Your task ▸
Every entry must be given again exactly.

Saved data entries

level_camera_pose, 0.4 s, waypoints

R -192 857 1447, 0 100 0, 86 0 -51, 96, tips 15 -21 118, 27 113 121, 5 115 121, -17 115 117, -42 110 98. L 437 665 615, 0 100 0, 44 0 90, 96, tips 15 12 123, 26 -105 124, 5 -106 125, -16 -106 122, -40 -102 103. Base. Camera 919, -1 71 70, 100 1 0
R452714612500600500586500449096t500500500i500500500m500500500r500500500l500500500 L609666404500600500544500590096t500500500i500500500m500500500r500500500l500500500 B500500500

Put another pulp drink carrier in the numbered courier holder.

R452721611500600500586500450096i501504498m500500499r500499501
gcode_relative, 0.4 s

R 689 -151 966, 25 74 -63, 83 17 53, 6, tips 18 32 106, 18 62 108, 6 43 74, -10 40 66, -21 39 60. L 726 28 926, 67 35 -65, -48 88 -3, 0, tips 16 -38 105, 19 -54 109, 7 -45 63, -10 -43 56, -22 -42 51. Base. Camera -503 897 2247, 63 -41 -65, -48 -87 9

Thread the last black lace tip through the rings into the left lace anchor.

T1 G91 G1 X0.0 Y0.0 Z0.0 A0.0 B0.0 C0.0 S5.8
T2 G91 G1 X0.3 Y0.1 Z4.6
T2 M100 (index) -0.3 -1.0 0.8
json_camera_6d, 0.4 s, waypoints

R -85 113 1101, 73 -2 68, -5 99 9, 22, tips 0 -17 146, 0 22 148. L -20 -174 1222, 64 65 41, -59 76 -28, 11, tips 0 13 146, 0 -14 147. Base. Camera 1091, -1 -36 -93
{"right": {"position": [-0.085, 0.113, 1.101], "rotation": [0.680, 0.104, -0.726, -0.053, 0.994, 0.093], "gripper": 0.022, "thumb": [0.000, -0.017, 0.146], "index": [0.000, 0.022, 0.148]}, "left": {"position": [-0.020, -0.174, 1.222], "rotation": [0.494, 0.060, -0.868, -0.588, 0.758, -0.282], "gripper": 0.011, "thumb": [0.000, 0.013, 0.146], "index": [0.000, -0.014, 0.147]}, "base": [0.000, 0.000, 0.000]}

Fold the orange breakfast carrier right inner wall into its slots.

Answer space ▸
level_camera_pose, 0.4 s, waypoints

R -192 857 1447, 0 100 0, 86 0 -51, 96, tips 15 -21 118, 27 113 121, 5 115 121, -17 115 117, -42 110 98. L 437 665 615, 0 100 0, 44 0 90, 96, tips 15 12 123, 26 -105 124, 5 -106 125, -16 -106 122, -40 -102 103. Base. Camera 919, -1 71 70, 100 1 0
R452714612500600500586500449096t500500500i500500500m500500500r500500500l500500500 L609666404500600500544500590096t500500500i500500500m500500500r500500500l500500500 B500500500

Put another pulp drink carrier in the numbered courier holder.

R452721611500600500586500450096i501504498m500500499r500499501
gcode_relative, 0.4 s

R 689 -151 966, 25 74 -63, 83 17 53, 6, tips 18 32 106, 18 62 108, 6 43 74, -10 40 66, -21 39 60. L 726 28 926, 67 35 -65, -48 88 -3, 0, tips 16 -38 105, 19 -54 109, 7 -45 63, -10 -43 56, -22 -42 51. Base. Camera -503 897 2247, 63 -41 -65, -48 -87 9

Thread the last black lace tip through the rings into the left lace anchor.

T1 G91 G1 X0.0 Y0.0 Z0.0 A0.0 B0.0 C0.0 S5.8
T2 G91 G1 X0.3 Y0.1 Z4.6
T2 M100 (index) -0.3 -1.0 0.8
json_camera_6d, 0.4 s, waypoints

R -85 113 1101, 73 -2 68, -5 99 9, 22, tips 0 -17 146, 0 22 148. L -20 -174 1222, 64 65 41, -59 76 -28, 11, tips 0 13 146, 0 -14 147. Base. Camera 1091, -1 -36 -93
{"right": {"position": [-0.085, 0.113, 1.101], "rotation": [0.680, 0.104, -0.726, -0.053, 0.994, 0.093], "gripper": 0.022, "thumb": [0.000, -0.017, 0.146], "index": [0.000, 0.022, 0.148]}, "left": {"position": [-0.020, -0.174, 1.222], "rotation": [0.494, 0.060, -0.868, -0.588, 0.758, -0.282], "gripper": 0.011, "thumb": [0.000, 0.013, 0.146], "index": [0.000, -0.014, 0.147]}, "base": [0.000, 0.000, 0.000]}

Fold the orange breakfast carrier right inner wall into its slots.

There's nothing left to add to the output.